J'ai la hargne, 19 kilos supplémentaires à porter et un tempérament de feu.
C'est le jour du terme et c'est ce jour-là que j'ai choisi pour... aller cueillir de l'ail des ours.
Arrivée près de la rivière, je ressens les premières contractions. Mon instinct me souffle de me mettre à l'abri, je suis dans un coin on ne peut plus tranquille, personne et quasiment pas de réseau.
J'ai le sentiment d'être partie malgré moi dans un endroit où je ne serai pas dérangée, je respire profondément et souris.
Le centre de périnatalité m'a bien dicté d'appeler afin de prendre rdv pour "vérifier" "s'assurer" mais je n'en ai pas envie et entame une cueillette. Je sens mon enfant s'agiter en moi quand je croque dans les boutons de fleurs et trempe mes pieds dans l'eau fraîche... à moins que ce ne soit toute la playlist de rap français" qu'elle s'est coltinée sur le chemin. Qui sait ?
Entre le chant des oiseaux et le rythme de l'eau retentit un son infâme, celui de mon téléphone, la 5G s'étant frayer un chemin parmi l'air pur.
C'est la secrétaire de l'hôpital.
" Bonjour Madame Gadeyne, c'est le jour du terme et vous n'avez pas pris rdv, comment vas t on vous caler maintenant ? rhoooo, il aurait fallu vous y prendre avant hein !"
Silence
"Je vous entends très mal là, ça coupe, c'est quoi ce brouhaha? Vous êtes où la ? à la piscine ?"
"Heu, dans les gorges à Omblèze"
"Dans les Gorges ??? silence - "Bon écoutez je vous note à 11h, tâchez d'être à l'heure."

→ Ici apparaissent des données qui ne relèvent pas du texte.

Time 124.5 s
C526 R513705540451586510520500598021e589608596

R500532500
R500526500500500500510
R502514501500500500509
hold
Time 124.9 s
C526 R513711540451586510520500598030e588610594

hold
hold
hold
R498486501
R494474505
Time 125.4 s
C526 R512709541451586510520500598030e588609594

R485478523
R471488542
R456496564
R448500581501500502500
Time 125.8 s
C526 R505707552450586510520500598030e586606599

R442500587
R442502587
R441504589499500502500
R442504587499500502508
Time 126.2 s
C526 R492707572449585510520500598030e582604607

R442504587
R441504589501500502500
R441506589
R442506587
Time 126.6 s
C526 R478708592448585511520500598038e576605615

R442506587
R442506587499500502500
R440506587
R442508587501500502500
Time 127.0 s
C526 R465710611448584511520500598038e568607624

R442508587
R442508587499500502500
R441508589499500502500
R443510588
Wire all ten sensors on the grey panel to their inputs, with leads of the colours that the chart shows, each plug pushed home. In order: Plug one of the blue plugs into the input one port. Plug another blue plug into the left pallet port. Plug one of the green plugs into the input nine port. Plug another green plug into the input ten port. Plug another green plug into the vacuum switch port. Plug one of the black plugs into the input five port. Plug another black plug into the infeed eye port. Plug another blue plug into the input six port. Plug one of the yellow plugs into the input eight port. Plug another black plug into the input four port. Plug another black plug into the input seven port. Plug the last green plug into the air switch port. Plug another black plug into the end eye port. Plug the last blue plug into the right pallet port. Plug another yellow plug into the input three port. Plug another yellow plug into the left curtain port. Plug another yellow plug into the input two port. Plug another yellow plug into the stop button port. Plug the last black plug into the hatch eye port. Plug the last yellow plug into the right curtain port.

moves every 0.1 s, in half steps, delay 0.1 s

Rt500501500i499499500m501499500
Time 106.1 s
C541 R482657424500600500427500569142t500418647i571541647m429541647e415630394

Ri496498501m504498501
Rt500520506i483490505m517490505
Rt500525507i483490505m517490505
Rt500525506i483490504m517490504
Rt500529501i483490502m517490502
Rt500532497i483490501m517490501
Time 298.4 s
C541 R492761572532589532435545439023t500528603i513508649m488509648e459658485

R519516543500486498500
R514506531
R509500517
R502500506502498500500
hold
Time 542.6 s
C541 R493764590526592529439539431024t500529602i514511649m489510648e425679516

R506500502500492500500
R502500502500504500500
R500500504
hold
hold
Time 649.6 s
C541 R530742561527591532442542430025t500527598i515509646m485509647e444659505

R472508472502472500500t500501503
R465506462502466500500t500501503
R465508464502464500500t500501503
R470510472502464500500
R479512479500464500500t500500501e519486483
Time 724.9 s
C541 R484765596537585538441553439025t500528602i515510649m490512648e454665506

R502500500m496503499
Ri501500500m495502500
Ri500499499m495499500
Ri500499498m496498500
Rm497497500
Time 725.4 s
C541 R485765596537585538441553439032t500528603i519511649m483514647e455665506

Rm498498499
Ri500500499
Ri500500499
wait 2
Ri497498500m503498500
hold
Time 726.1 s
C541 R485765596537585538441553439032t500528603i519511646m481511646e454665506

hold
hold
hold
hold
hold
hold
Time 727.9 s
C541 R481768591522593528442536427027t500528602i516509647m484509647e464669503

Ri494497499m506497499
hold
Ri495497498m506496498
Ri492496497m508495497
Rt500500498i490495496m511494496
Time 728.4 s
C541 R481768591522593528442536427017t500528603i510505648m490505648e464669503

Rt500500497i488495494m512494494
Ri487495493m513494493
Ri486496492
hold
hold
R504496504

J'obéis docilement, de toute façon elle vient carrément de me niquer mon flow et rebrousse chemin, cette fois dans le silence, concentrée pour "être à l'heure".
Le rdv est expéditif, il me manque quelques ml de ml de liquide amniotique.
"Il vaut mieux ne pas prendre de risques, enfin vous faites comme vous voulez, le planning de la maternité est plein mais je peux vous inscrire pour ce soir, alors?"
"ben je sais pas, j'aimerai encore attendre un peu, réfléchir ..."
"Ecoutez on est surchargé, s'il ya un problème, la maternité est à 1h15 de route, la je peux vous caler la ... ce soir et on déclenche."
Il faut dire que là ou je vis, la maternité a fermé depuis 2 ans malgré le nombre croissant de naissance, la plus proche est donc en "ville"
Deux femmes ont accouché dans leur voiture depuis, et une autre a passé un col bien plus sinueux que celui de l'utérus, pour pouvoir rejoindre la maternité de Grenoble ..
J'accepte et passe prendre l'homme incroyable, avec qui j'ai voulu vivre cette aventure sur son lieu de formation et roulons jusqu'à la maternité.
On est heureux et excités même si on a un peu peur.
On nous installe dans un premier bureau, mes contractions continuent de se faire ressentir, je gère.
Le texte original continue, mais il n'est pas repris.